Hormone Replacement therapy is a good current example of this. Most of the current evidence relating to the purported benefits of HRT comes from non-randomised studies, and the results are therefore likely to be biased by differences between the type of women who opt for HRT and those who do not. An excellent editorial in the British Journal of General Practice in 1998 presents the current state of play in this area is recommended reading. Randomised Controlled Trials are currently under way to assess the effects of using HRT, but these will not report findings for a few years yet.

Sometimes you cannot randomise

There are of course some areas in which Randomisation is either impossible or unethical; you could not carry out a trial in which patients were randomised into cigarette-smoking or not! The very strong evidence on the dangers of smoking comes from large well conducted cohort studies, which are quite enough to leave little doubt about the size of the dangers involved.

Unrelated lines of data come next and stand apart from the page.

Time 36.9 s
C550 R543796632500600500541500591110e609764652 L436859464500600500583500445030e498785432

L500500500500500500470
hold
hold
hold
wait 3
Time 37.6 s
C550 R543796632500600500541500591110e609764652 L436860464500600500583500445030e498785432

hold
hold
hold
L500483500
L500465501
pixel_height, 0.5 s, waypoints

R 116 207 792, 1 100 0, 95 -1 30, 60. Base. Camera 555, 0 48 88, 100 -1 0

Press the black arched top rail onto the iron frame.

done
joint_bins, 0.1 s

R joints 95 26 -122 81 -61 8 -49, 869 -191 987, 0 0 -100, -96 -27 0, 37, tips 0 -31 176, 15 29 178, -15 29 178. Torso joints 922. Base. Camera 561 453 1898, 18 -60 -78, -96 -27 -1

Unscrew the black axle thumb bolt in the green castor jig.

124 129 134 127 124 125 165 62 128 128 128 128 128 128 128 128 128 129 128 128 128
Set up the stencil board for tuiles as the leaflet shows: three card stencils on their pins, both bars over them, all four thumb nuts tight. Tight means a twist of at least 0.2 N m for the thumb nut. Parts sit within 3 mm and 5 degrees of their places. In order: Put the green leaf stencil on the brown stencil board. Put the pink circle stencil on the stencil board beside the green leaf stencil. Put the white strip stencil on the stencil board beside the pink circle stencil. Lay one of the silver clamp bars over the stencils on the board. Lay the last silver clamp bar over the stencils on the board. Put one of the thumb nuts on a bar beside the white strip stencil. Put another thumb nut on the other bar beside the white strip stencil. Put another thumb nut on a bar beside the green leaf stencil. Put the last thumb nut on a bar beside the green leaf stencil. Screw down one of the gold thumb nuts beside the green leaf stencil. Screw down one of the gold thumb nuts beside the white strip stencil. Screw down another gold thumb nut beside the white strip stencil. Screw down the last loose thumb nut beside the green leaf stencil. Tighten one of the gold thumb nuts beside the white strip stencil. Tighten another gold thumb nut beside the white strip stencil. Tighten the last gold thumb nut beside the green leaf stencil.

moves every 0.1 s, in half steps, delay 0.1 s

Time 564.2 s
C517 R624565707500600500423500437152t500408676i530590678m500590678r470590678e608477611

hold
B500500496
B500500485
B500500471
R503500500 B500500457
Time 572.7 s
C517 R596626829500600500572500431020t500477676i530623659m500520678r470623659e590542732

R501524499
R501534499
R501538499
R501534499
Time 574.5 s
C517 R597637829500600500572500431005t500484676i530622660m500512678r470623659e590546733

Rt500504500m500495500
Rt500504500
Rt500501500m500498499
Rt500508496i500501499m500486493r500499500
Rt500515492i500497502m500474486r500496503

Does it matter how you do it?

Whilst on the subject of Randomisation, how it is done matters too. The technical term to describe the actual randomisation is “allocation concealment” and if you read reports of older trials this often used to be done by using the patient’s hospital number to decide which treatment type they should receive or even alternate between treatments. It has been shown that trials with inadequate allocation concealment of this sort tend to show larger benefits of the intervention under study and it is not too difficult to imagine why.

Magic cure for warts?

Imagine you have developed a new treatment for removing warts and you arrange a trial to test it against one of the current methods. A patient walks into your surgery with a whole mass of horrible looking large warts, which you think that no treatment on earth will remove, and you can tell from the unconcealed alternated or random allocation that they would be in turn to receive your new technique. What will you do? Human nature is such that you will find some reason that this person will not quite fit into the trial and you will move on to another patient who has a nice small wart to treat next time. Obviously in this instance the advantage of randomisation in removing bias in the allocation process has been lost.

A better way to do it

When assessing the allocation concealment in Randomised trials I would look for at least opaque sealed envelopes which contain a random sequence of numbers to determine the next patient’s treatment. Even better would be a separate centre (such as the hospital pharmacy) to randomly allocate the treatment to the patient after the decision has been made to include the patient in the trial.

Try it yourself

So next time you are reading a paper, after you have asked yourself what is the question the paper was trying to answer, just pause to consider whether the trial could have been randomised. If it was randomised how easy would it have been to tell which treatment the next patient was getting? If you are satisfied on both of these fronts then read on, and if not perhaps move on to another paper.


1) Schulz KF, Chalmers I, Hayes RJ, Altman DJ. Empirical evidence of bias: dimensions of methodological quality associated with estimates of treatment effects in controlled trials. JAMA 119;273:408-12

2) Hannaford PC. Is there sufficient evidence for us to encourage the widespread use of hormone replacement therapy to prevent disease? BJGP 48;427:951-2

Further Reading

So what’s so special about randomisation? Kleijnen J, Gotzsche P, Kunz RA, Oxman AD, Chalmers I. Chapter 5 in Non-random reflections on Health Services Research (Eds Maynard A and Chalmers I) BMJ Publishing Group 1997, pp93-106.